Malcolm Kay malcolm.kay at internode.on.net
Fri Jun 27 07:36:10 UTC 2008


On Wed, 25 Jun 2008 08:57 pm, Dan Track wrote:
> Hi
> 
> I've got a xen vm file called test, if I copy it with dd I get the following
> dd if=/opt/xen/test of=/opt/test-vm.img bs=4096
> du -s /opt/xen/test = 1934112
> du -s /opt/test-vm.img = 26240040
> 
> My question is why is the test-vm.img larger in size than the original?

du does not report file size but disk blocks used.
If you 'ls -l /opt/xen/test /opt/test-vm.img' you will find both files are the same
size. Yes this is somewhat pedantic; but see what du claims for the disk usage
of a file having a size of one byte.

However 'ls -s /opt/xen/test /opt/test-vm.img' will report the disk blocks usage
which will be different.

As others have suggested, a file which is partially empty or having large regions 
of zeros might be stored sparsely. But the sparse representation is not unique,
but must depend on the allocation size for the file system; nor do all file systems
have the capability of managing files sparsely.

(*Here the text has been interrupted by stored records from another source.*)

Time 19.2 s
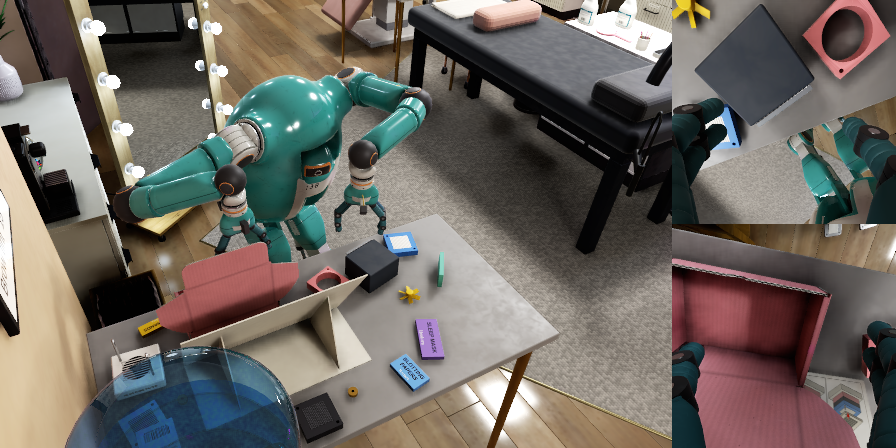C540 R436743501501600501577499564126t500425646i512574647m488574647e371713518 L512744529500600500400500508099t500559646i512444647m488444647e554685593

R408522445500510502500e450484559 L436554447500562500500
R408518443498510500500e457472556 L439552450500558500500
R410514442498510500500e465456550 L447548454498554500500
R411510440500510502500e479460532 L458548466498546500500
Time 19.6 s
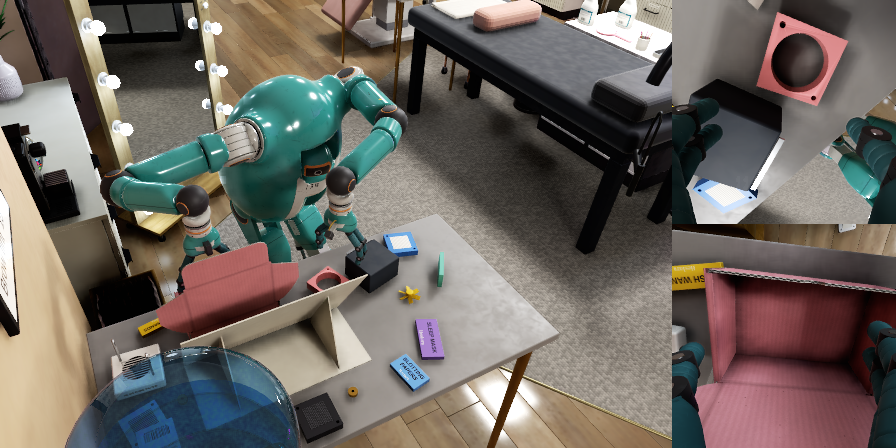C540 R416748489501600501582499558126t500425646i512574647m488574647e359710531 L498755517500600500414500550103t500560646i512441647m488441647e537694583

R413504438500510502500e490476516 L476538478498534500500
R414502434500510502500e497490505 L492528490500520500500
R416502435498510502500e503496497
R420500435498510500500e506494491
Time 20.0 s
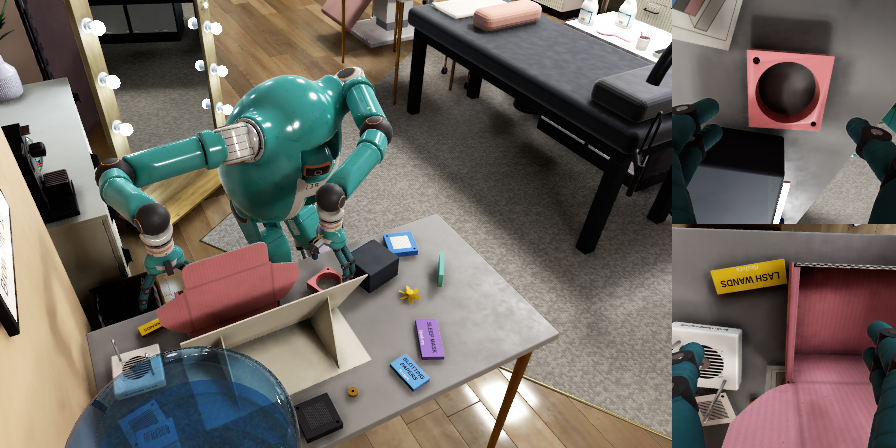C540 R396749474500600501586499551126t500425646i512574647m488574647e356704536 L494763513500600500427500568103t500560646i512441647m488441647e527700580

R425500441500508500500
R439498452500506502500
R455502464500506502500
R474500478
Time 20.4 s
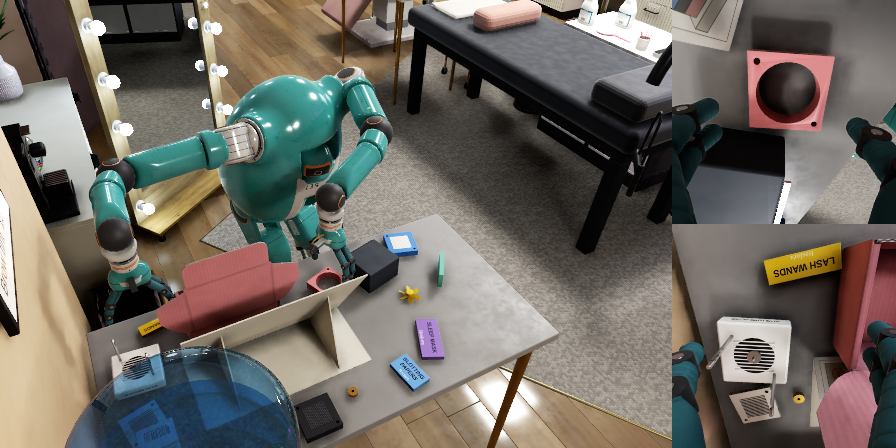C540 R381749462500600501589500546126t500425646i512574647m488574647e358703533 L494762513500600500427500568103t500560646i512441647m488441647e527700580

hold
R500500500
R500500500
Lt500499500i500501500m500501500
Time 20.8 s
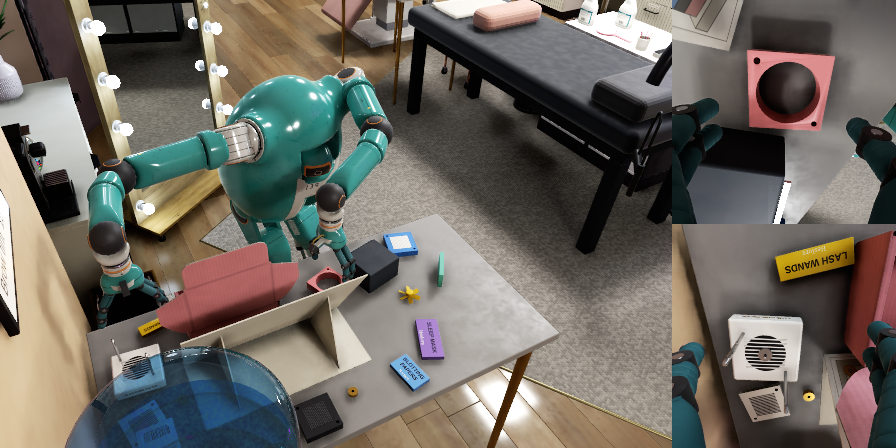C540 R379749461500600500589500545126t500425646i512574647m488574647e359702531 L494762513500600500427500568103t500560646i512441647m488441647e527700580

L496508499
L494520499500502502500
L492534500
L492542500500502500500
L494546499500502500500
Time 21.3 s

If you copy a sparse file from
one file system to another using a copy method with a 'handle sparse files efficienty'
option then chances are that the disk usage will change even while both source and
destination remain sparse.

On Wed, 25 Jun 2008 10:49 pm, Patrick O'Callaghan wrote:
> Note also that if you're not careful you can backup a file or even a
> filesystem that you can't restore because it's too big, especially if
> copying it to some medium (e.g. a tape drive or non-UNIX disk system)
> that can't handle sparse files.

Mostly this should not be too much of a problem because one would usually
archive in some way and one depends on the archiver to manage the sparse files.
GNU tar has a --sparse option. So with the --sparse option a tar archived set of 
files should fit back where they came from.